Incident-Focused Controls
These controls are focused on preventing, spotting and responding to security incidents.
- Preventative controls are focused on keeping security incidents from happening. Prevention can be improved by applying the least privilege principle because it limits the risk of accidentally leaving data open to vulnerability. System hardening, anti-sniffing networks, and two-factor authentication provide further preventative controls. They also include internal policies and employee training focused on secure handling of organization’s critical and sensitive data.
- Detective controls are designed to help spot active threats across the IT environment. They include continuous monitoring of network access and usage, intrusion detection technologies, and analysis to uncover unusual behavior, such as anomalous changes and access events.
- Corrective controls are focused on incident response and disaster recovery — for example, repairing the damage when a data breach occurs or an employee accidentally mishandles data. Applying patches, removing viruses, restoring data and rebooting systems are examples of corrective controls.
- Compensating controls help make up for security measures that cannot be implemented at present. For example, if you can’t encrypt all electronic data, you can compensate by using email encryption, audit log monitoring and network access control.
Implementing Data Security Controls
Choosing the right data security controls is essential for effective data protection and risk management. It’s wise to start with the following basic controls before moving to implementing more complex controls:
- Hardware and software inventory — Routine inventories help you spot security holes and other system vulnerabilities. For instance, an inventory can determine whether the operating system and antivirus protection on each server are current, and whether any unnecessary applications are installed on any end points or other systems.

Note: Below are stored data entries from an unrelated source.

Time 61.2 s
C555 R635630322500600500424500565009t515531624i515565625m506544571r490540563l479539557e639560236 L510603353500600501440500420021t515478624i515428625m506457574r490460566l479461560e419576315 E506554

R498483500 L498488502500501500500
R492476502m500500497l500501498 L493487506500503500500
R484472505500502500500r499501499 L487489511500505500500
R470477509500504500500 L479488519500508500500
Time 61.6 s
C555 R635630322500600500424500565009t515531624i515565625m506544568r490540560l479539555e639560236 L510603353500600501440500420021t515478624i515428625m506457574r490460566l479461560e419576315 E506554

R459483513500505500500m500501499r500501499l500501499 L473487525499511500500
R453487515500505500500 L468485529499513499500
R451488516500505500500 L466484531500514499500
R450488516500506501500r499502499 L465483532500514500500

- Hardware and software baselining — Establishing a standard baseline for hardware and software settings can speed the provisioning process in addition to improving data security.

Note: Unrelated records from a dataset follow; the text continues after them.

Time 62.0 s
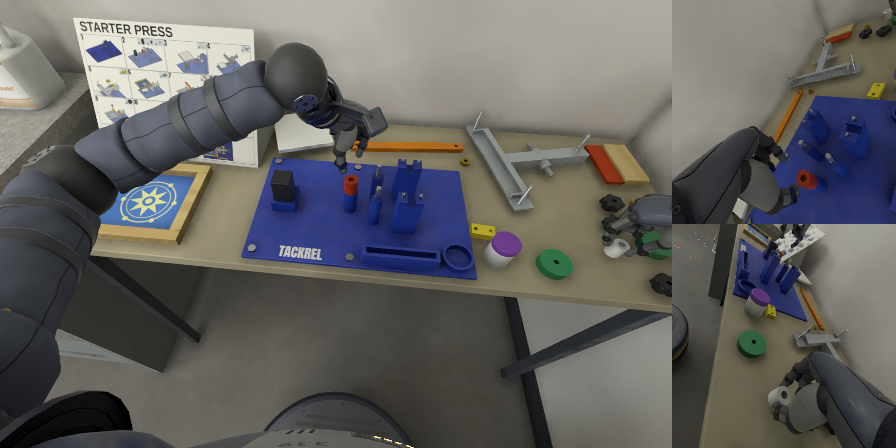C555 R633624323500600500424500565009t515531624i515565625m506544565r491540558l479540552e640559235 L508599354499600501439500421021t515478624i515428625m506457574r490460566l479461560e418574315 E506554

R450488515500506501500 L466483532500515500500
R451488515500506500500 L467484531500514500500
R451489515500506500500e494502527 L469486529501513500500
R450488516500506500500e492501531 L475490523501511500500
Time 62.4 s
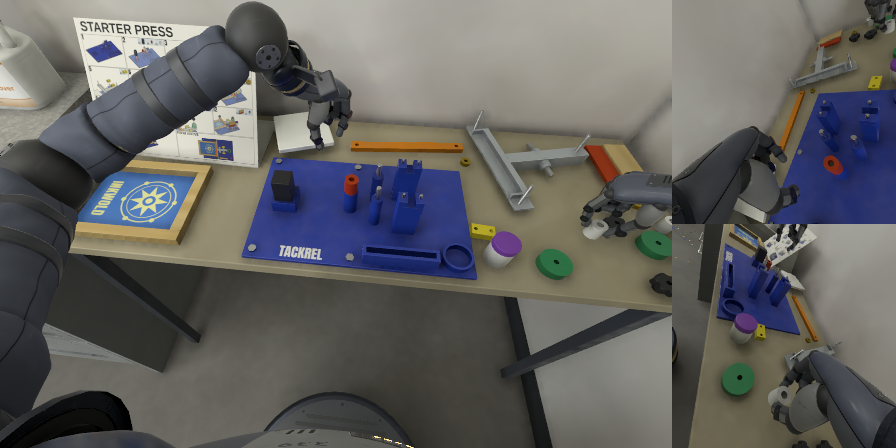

- Change and access auditing — Regular monitoring of activity in your environment. helps SecOps teams detect suspicious behavior in time to respond before it causes real damage. It can also help organizations learn how to improve their security policies. Third-party tools like Netwrix Auditor can dramatically improve and streamline the auditing process.
- Vulnerability management — Vulnerability scanning tools test your network to determine elements that put data at risk, such as open ports. Penetration testing helps you measure the effectiveness of your data security policies, network architecture and other security measures.
- Remote access control — Employees working from home or in the field need access to internal data, but that access must be secure. Strong authentication is a must, and IT teams should evaluate the devices being used to access sensitive data. Complete remote access usage logs are essential for investigations and accountability.
- Data discovery and classification — Organizations can’t adequately secure their network if they don’t know what data they have and where it lives. A data discovery and classification solution can help you map your data and categorize it by type and sensitivity level, so you can better understand and manage risks.
- Malware and virus protection — Malware and virus infections usually start on endpoints. SecOps teams can fight these threats with anti-virus software, antispyware, anti-adware and other malware protection solutions.
- Backup and recovery — Organizations need to be able to restore data and operations promptly, whether a user has accidentally deleted a file and now needs it urgently, a server has failed, or a natural disaster or targeted attack has brought down the entire network. Your disaster recovery plan should lay out a clear set of steps for retrieving lost data and managing incident response.
Conclusion
Establishing strong data security controls is essential to information security and regulatory compliance. But the benefits extend far beyond that — by better understanding and securing your data, you can drive your business forward.